Тогда голоса заполнили комнату – десятки, сотни. Крики, стоны, мольбы, смех, всё доносилось из темноты.
— Андрей, пожалуйста, — прошептала я. — Что происходит?
И я увидела его. Но он уже не был тем, кого я знала. Пустые глаза, полные печали и страха.
— Прости, — сказал он. — Не хотел тянуть тебя в это. Я просто слишком сильно скучал. Хотел ещё один вечер. Не знал, что открою дверь.
Я подошла, слёзы струились по лицу.
— Почему я? Почему ребёнок?
Он посмотрел на мой живот, потом на меня.
— Потому что наша любовь была сильнее смерти. Любовь такая ломает законы.
Внезапно из тени вырвалась уродливая фигура, полурост, глаза пылающие. Она завивала, увидев меня.
— Ты не можешь её забрать! — заревел он. — Ты не можешь увести нашего ребёнка!
Монстр рассмеялся.
— Ты нарушила правило, дух. Прикоснулась к живым. Теперь мы пируем.
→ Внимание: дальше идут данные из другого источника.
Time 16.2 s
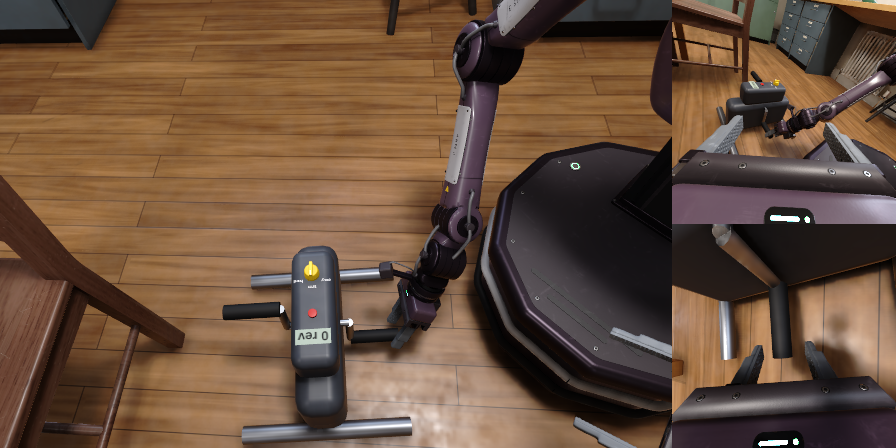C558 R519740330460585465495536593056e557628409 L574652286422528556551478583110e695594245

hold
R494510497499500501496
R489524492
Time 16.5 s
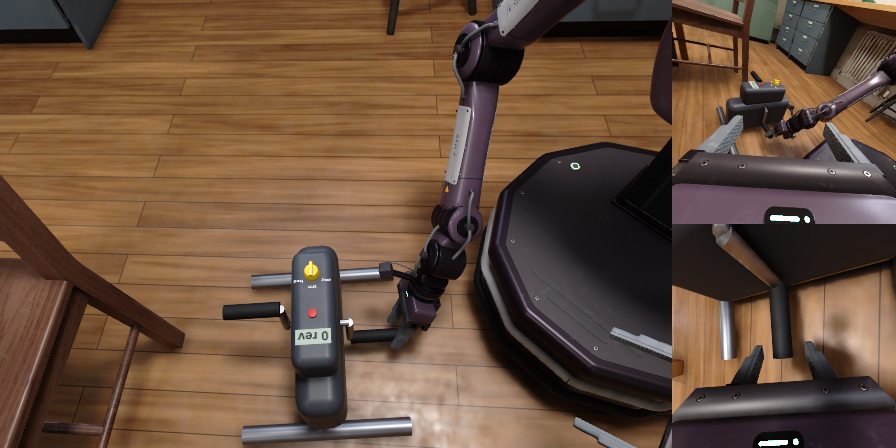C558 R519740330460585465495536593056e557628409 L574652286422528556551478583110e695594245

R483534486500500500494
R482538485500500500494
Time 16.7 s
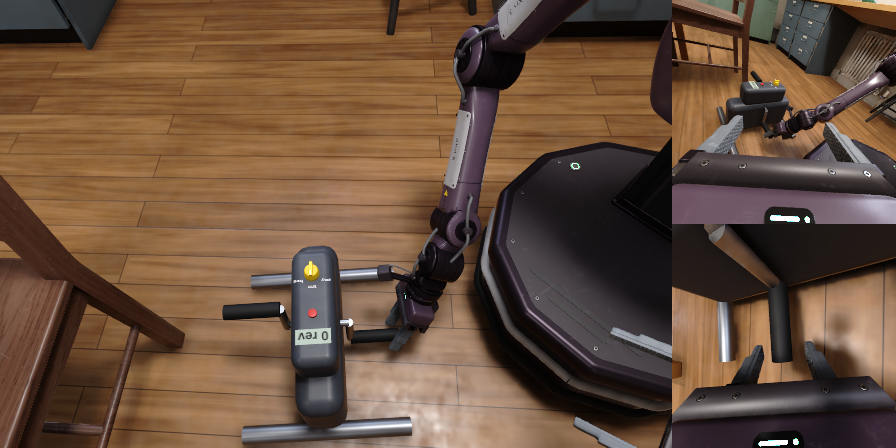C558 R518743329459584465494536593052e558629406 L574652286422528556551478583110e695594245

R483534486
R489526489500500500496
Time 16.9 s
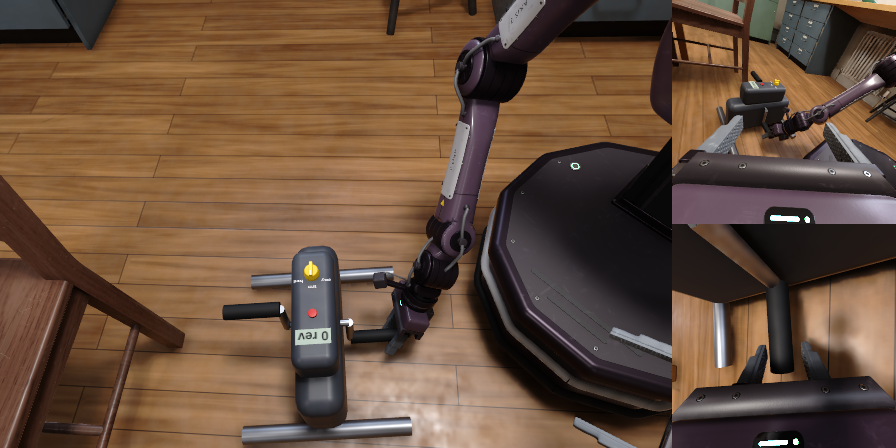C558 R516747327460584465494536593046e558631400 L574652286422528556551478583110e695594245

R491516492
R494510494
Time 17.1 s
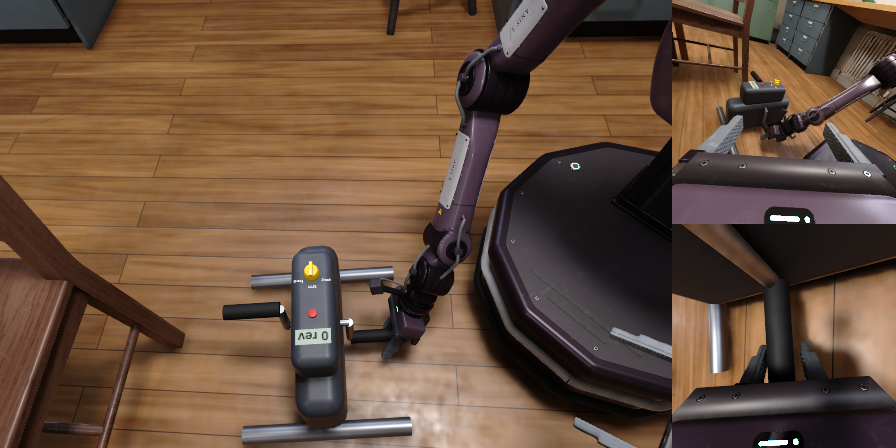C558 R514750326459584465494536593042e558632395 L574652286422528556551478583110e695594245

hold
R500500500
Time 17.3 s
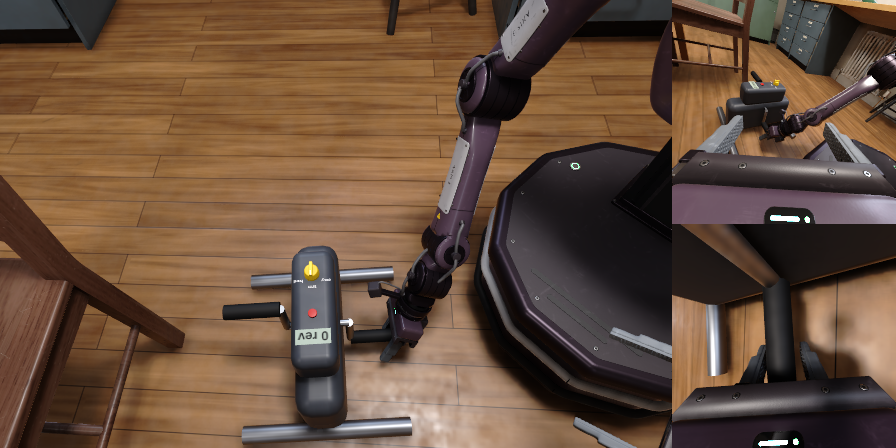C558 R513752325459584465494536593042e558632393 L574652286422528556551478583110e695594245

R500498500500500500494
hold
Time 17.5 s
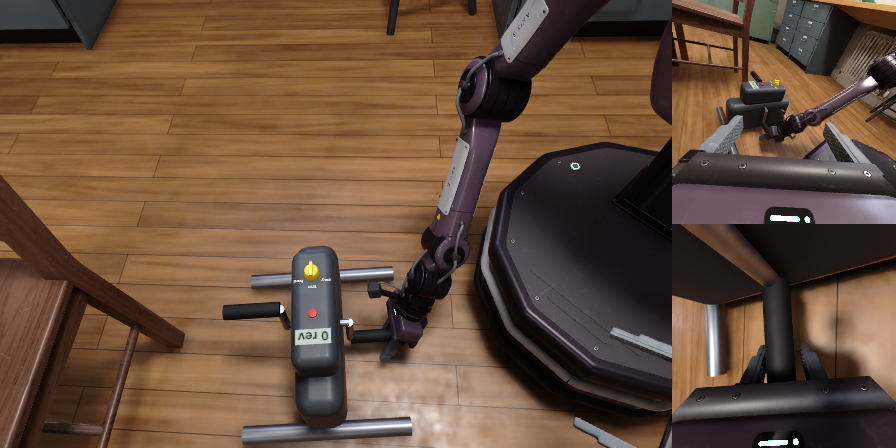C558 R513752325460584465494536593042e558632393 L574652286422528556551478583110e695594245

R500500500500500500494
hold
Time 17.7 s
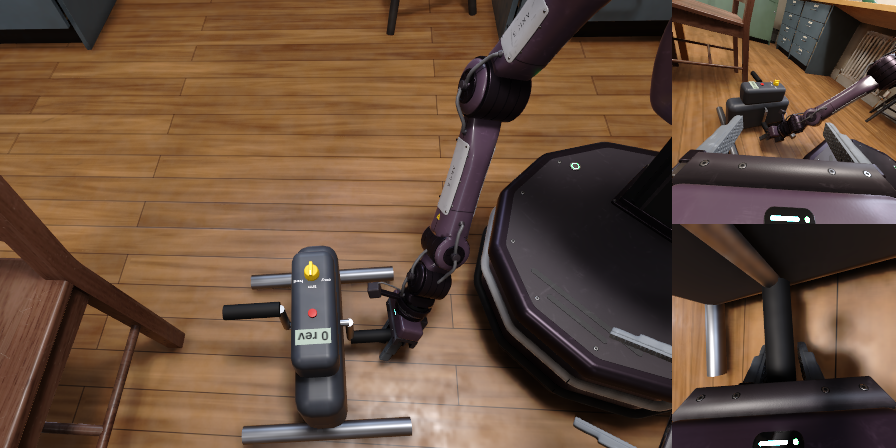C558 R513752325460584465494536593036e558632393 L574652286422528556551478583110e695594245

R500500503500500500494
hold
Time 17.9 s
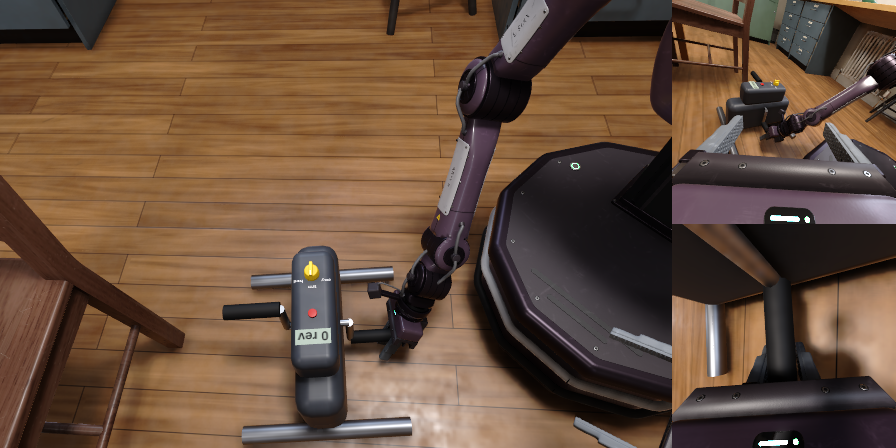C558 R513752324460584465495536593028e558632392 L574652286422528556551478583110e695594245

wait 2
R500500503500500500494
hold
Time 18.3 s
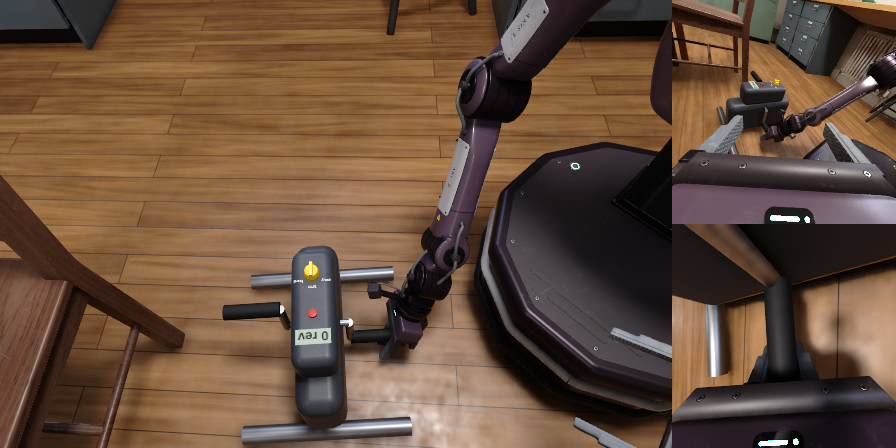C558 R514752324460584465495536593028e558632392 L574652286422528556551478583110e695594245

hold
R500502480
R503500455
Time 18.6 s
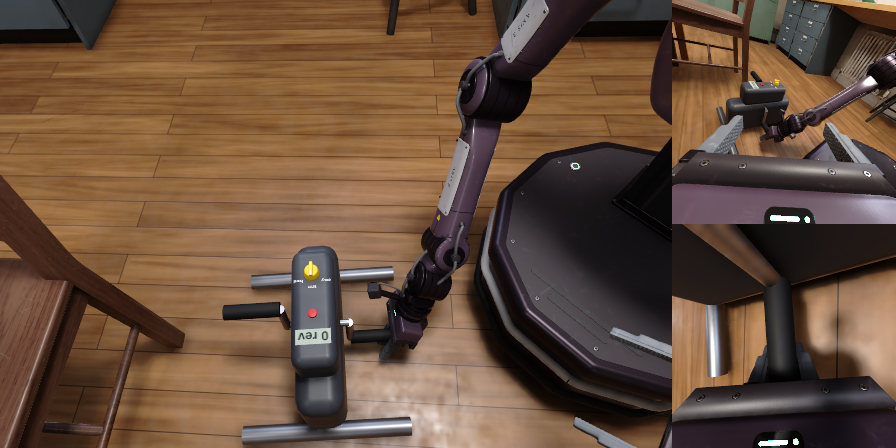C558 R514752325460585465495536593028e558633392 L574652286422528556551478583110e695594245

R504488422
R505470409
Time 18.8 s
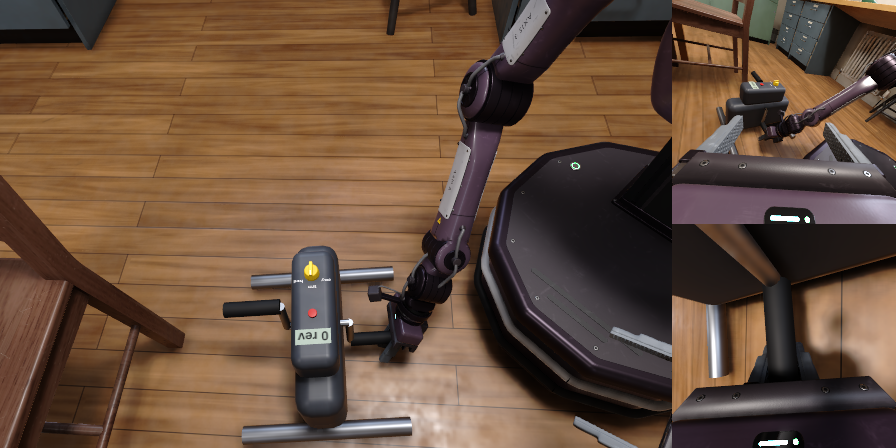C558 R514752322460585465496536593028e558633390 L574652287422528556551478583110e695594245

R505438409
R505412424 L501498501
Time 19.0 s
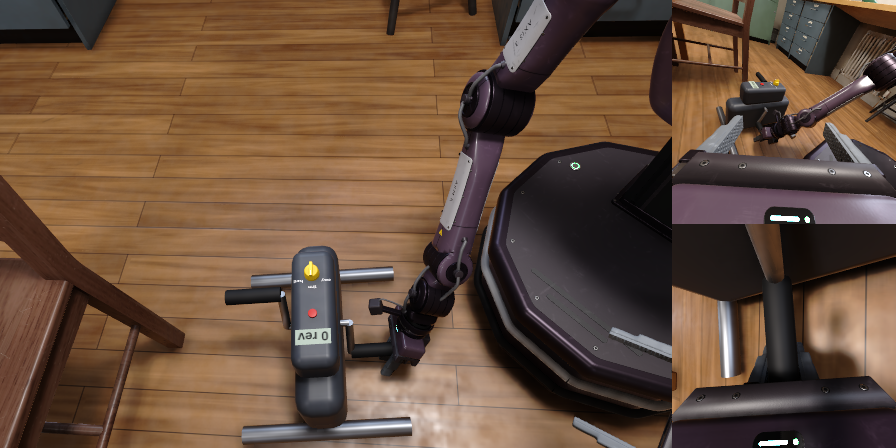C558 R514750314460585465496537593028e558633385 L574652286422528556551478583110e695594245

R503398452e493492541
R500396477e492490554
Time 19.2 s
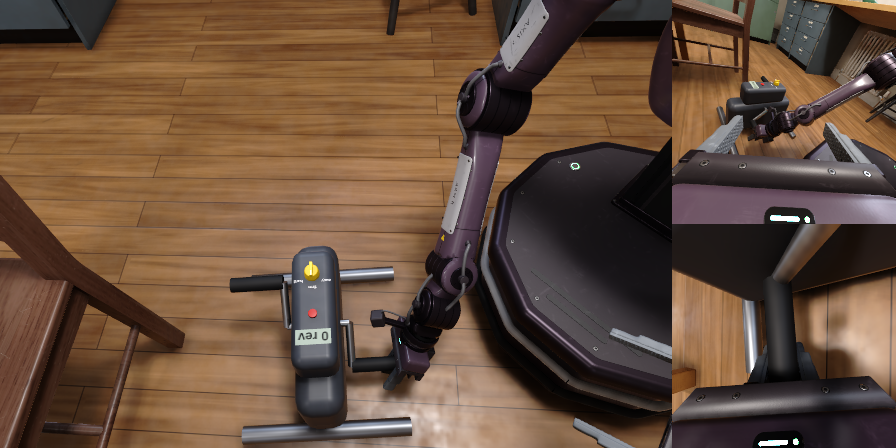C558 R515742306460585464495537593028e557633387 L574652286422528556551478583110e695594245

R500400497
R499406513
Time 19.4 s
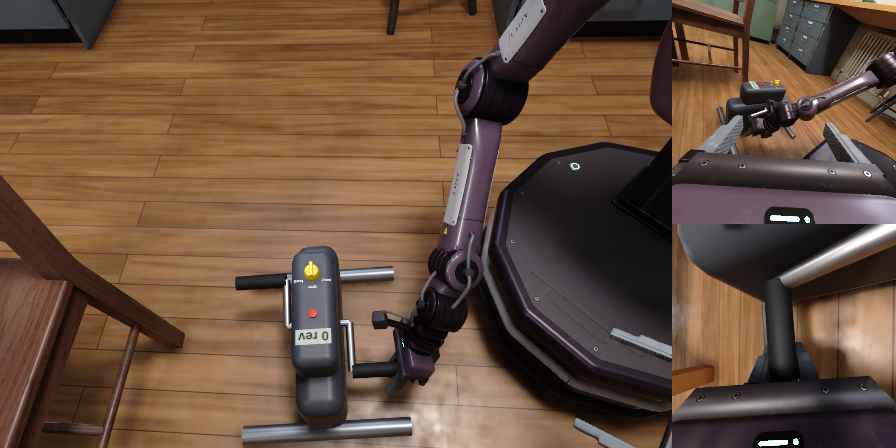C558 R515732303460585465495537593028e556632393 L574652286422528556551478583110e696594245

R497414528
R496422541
Комната задрожала. Старуха начала петь на незнакомом языке. Ольга схватила меня за руку, плача.
— Света! Не выходи из круга!
Я кричала, пока чудовище бросалось на меня. Андрей врезался в него в воздухе.
Старуха крикнула:
— Сейчас! Выбирай, девочка! Жизнь или любовь?
Тот же Андрей, окровавленный, начал исчезать.
— Ты должна меня отпустить, любовь, ради ребёнка, ради себя, — прошептал он.
Я качала головой, не в силах.
— Не могу потерять тебя ещё раз!
— Ты никогда не потеряешь меня. Я живу в нём, в тебе.
Но если ты держишься… они заберут всё.
Свет вспыхнул, пол треснул, тени завыла. Я вырвала крик из сердца и произнесла его имя.
Тогда он улыбнулся и исчез.
Тьма отступила, монстр завыл и рассеялся в дым. Настала тишина.
Я упала. Круг погас. Малыш внутри меня снова дал лёгкий толчок, потом ещё один, и успокоился.
Через девять месяцев я родила мальчика. Он не плакал, как остальные. Глядел в глаза, молчал, будто уже всё знал. Его кожа слегка светилась в темноте. И иногда, когда я пела ему колыбельную, казалось, слышулась вторая голосовая гармония — голос Андрея.
Мы назвали его Андрей-Влад, в честь того, кто теперь живёт в нём. Он не был полностью моим.
Но перед тем как уйти в иной мир, он оставил мне последний подарок — часть себя, которую ни одна тень не сможет отнять.